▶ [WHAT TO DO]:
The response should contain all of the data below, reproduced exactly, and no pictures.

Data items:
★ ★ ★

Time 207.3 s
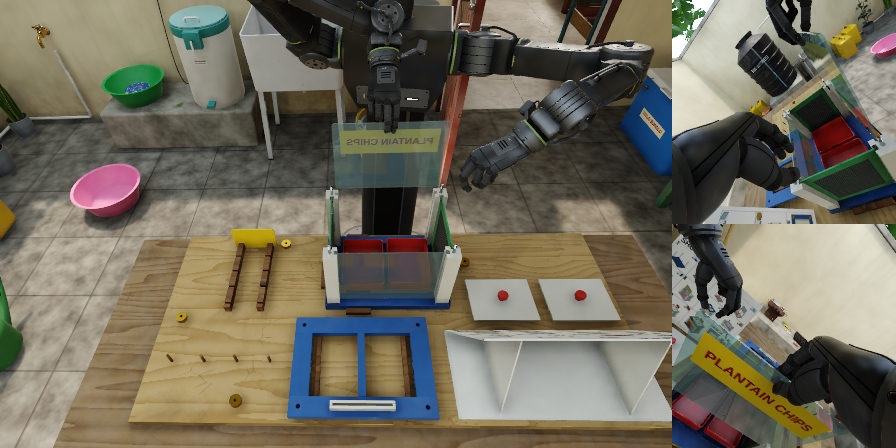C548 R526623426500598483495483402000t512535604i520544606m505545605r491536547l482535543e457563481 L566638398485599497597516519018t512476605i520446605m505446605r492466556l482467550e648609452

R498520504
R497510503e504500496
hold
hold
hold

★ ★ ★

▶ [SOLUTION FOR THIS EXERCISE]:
Time 207.3 s
C548 R526623426500598483495483402000t512535604i520544606m505545605r491536547l482535543e457563481 L566638398485599497597516519018t512476605i520446605m505446605r492466556l482467550e648609452

R498520504
R497510503e504500496
hold
hold
hold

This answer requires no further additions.